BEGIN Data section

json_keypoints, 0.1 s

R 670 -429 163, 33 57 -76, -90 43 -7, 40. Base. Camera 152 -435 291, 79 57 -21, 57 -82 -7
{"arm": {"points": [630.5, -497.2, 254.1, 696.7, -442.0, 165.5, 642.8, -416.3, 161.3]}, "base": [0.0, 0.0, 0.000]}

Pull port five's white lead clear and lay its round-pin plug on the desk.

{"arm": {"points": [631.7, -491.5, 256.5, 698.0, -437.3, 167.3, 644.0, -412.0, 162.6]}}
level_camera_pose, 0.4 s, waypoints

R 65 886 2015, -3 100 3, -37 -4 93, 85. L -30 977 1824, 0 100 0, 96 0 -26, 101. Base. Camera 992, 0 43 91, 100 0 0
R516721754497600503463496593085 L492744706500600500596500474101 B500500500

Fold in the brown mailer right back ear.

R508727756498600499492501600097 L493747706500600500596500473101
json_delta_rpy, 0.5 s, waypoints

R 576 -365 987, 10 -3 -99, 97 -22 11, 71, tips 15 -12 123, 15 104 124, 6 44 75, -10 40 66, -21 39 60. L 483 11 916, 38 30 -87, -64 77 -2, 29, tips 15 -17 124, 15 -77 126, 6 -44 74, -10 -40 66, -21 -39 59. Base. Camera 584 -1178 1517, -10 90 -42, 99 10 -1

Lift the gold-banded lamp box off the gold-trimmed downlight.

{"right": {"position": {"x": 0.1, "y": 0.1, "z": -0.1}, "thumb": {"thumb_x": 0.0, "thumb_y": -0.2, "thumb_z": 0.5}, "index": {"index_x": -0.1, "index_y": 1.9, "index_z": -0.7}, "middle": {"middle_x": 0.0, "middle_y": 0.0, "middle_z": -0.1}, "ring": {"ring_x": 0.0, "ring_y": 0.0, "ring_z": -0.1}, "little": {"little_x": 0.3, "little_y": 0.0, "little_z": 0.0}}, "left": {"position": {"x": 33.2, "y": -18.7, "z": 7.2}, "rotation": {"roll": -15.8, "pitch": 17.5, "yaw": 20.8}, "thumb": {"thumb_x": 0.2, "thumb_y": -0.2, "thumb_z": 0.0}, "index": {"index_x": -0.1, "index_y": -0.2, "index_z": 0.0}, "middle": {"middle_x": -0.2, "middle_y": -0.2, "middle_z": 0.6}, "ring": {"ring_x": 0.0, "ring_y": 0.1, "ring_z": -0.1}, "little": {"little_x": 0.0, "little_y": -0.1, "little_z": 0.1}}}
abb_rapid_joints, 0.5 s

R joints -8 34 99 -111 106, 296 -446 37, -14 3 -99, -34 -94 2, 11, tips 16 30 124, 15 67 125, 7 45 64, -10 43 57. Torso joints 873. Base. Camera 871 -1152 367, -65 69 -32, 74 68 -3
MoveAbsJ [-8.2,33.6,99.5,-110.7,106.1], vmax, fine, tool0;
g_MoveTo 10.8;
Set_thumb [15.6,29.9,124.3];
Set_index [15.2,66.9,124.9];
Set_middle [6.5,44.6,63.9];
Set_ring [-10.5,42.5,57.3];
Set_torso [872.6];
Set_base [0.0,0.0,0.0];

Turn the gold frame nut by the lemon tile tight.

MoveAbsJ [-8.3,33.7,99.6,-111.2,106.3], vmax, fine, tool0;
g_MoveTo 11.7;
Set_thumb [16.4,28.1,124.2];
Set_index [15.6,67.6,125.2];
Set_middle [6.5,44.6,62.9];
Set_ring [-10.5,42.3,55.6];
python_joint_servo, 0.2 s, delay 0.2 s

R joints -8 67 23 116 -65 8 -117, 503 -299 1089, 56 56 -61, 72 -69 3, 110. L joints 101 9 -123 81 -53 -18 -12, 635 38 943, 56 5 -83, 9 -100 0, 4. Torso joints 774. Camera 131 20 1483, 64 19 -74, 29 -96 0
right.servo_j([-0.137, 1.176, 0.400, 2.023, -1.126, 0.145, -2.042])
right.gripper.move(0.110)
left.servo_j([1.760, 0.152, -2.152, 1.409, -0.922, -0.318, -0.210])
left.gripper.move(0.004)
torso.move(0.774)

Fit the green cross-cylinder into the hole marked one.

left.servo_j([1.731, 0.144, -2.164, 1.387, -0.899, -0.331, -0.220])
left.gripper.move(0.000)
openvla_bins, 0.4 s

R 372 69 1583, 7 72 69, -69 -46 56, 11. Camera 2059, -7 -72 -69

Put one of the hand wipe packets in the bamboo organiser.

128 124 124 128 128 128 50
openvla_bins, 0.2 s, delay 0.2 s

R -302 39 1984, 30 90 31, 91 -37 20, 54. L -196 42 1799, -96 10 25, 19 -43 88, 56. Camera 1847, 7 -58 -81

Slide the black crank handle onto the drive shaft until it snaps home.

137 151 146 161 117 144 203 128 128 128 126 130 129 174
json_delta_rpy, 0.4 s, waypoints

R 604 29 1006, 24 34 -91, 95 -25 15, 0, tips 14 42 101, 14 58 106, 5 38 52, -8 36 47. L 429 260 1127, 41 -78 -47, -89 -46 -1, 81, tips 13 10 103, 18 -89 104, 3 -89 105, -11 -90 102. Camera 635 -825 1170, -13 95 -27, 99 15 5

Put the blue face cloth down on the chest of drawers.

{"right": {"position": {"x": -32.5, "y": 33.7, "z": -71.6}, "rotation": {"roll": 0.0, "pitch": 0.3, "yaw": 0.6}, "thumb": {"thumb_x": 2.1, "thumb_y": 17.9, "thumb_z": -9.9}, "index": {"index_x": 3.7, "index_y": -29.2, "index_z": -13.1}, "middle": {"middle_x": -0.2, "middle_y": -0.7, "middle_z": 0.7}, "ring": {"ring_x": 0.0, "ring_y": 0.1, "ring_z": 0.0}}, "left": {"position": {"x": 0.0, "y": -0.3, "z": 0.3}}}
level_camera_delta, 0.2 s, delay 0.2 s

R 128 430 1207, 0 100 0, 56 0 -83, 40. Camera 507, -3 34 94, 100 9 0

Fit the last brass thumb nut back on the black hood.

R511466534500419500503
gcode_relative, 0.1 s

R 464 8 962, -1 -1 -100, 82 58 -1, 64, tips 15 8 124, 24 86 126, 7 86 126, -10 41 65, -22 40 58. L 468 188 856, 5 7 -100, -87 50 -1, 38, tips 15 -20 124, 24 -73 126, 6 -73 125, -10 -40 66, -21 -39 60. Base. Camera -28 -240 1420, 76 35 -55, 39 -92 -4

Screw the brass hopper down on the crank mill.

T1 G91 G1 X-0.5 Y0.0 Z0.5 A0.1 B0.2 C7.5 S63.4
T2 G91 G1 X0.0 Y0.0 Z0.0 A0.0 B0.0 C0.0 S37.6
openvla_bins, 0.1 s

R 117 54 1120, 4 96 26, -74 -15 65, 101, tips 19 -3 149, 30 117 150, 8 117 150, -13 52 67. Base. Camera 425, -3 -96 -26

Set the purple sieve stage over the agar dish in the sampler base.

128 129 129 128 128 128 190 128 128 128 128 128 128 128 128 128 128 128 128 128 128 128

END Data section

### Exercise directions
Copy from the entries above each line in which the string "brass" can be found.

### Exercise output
Fit the last brass thumb nut back on the black hood.
Screw the brass hopper down on the crank mill.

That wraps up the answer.